Pourtant, de nombreux collègues de bonne foi protestent. Ils font valoir que l’économie d’aujourd’hui est profondément pluraliste et pensent que l’AFEP leur fait un mauvais procès. Cette analyse n’est pas fausse au sens où l’économie expérimentale, par exemple, ou encore les approches comportementalistes tracent des voies nouvelles en marge de la théorie néoclassique la plus pure. Nous nous en félicitons. Cependant, il est non moins vrai que ce pluralisme ne prend pas en compte de grandes traditions intellectuelles qui se trouvent fortement dévaluées et sont rejetées : marxisme, post-keynésianisme, institutionnalisme, pour ne citer que les plus marquantes. Il n’en fut pas toujours
ainsi. J’ai relu récemment la thèse de François Morin, « La structure financière du capitalisme français » soutenue en 1974. François Morin fait assurément partie de nos meilleurs économistes et sa très brillante carrière atteste d’une grande diversité dans ses expertises. Sa thèse défriche un champ qui n’était guère étudié avant elle. Or, si l’on se penche sur ses sources bibliographiques, on trouve à côté d’économistes tels qu’Alfred Berle, Edmond Malinvaud ou François Perroux, nombre de chercheurs se revendiquant du marxisme, à savoir Paul Boccara, Suzanne de Brunhoff, Henri Claude, Jean-Pierre Delilez, Rudolf Hilferding et Nikos Poulantzas. Je ne suis pas sûr qu’une telle thèse trouverait aujourd’hui son jury. Il existe ainsi une ligne invisible qui distingue le « bon » pluralisme, celui qui est acceptable par le mainstream, du « mauvais » pluralisme qui ne l’est pas.

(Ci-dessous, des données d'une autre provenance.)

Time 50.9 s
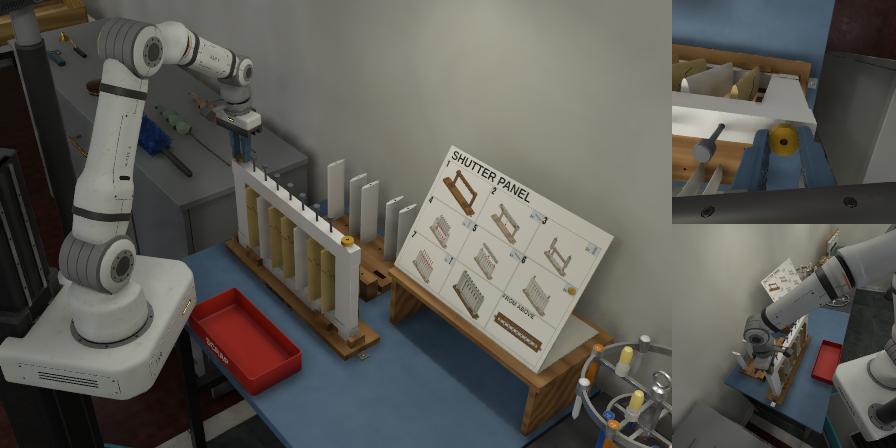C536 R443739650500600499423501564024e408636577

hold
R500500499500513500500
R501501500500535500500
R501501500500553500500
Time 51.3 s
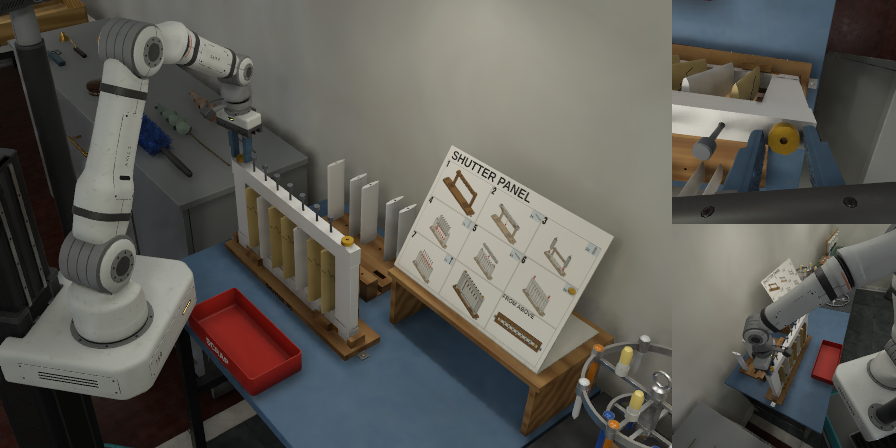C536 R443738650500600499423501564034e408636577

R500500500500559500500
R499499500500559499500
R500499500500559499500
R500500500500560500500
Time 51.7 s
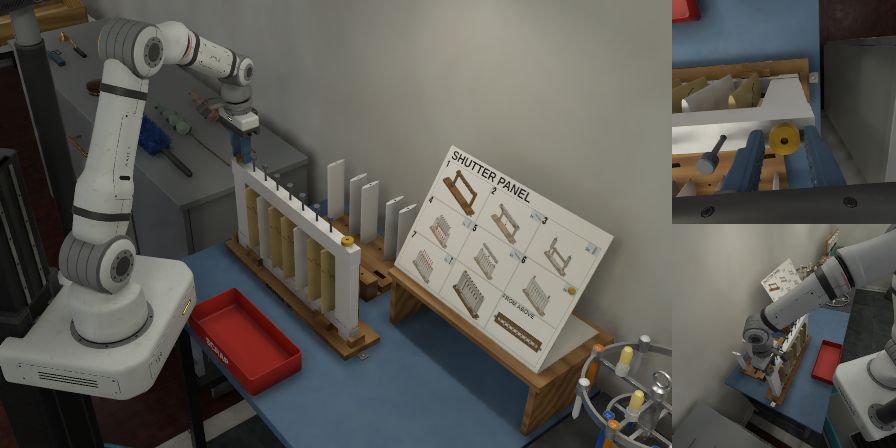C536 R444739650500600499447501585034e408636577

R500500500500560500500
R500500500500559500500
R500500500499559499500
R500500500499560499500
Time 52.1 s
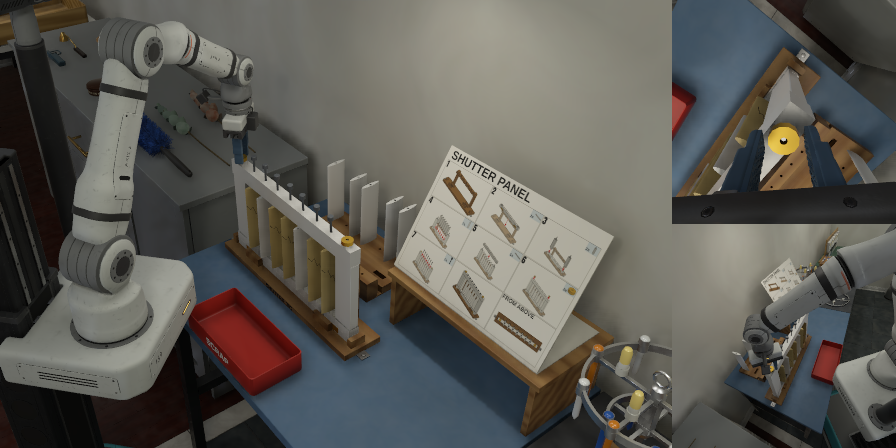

À mes yeux, rien n’illustre mieux le durcissement du mainstream que le classement des revues et son utilisation comme outil d’évaluation des chercheurs. Une telle utilisation défie toute logique et tout bon sens. Car, répétons-le une nouvelle fois, il existe des articles mauvais dans des « bonnes revues » et des bons articles dans des « mauvaises revues ». Je ne vois comment on peut contester une telle évidence. Le classement des revues ne se comprend qu’en tant qu’opération de normalisation et de prise de pouvoir. C’est pourquoi nous nous y refusons partout et toujours. La Nouvelle Section que j’appelle de mes voeux ne proposera pas un tel classement. Toutes les revues à comité de lecture seront traitées sur un même pied d’égalité. Mais, plus largement, c’est dans tous les domaines que la Nouvelle Section se doit de promouvoir de nouvelles pratiques. La tâche ne sera pas simple mais elle a de quoi motiver fortement notre communauté. Il nous faudra également convaincre les autres sciences sociales que cette Nouvelle Section a besoin de leur appui pour exister. En effet, nous croyons de longue date que l’économie a impérativement besoin des autres disciplines pour être une bonne économie. C’est pourquoi la section « Economie et société » sera ouverte à toutes les approches qui le souhaitent et qui ont pour objet l’économie, qu’il s’agisse d’anthropologie, de droit, de gestion, d’histoire ou de sociologie. On peut espérer ce faisant donner naissance à une vaste communauté de pensée qui permettra de renouveler en profondeur nos analyses et notre cadre conceptuel.
André Orléan, avril 2014.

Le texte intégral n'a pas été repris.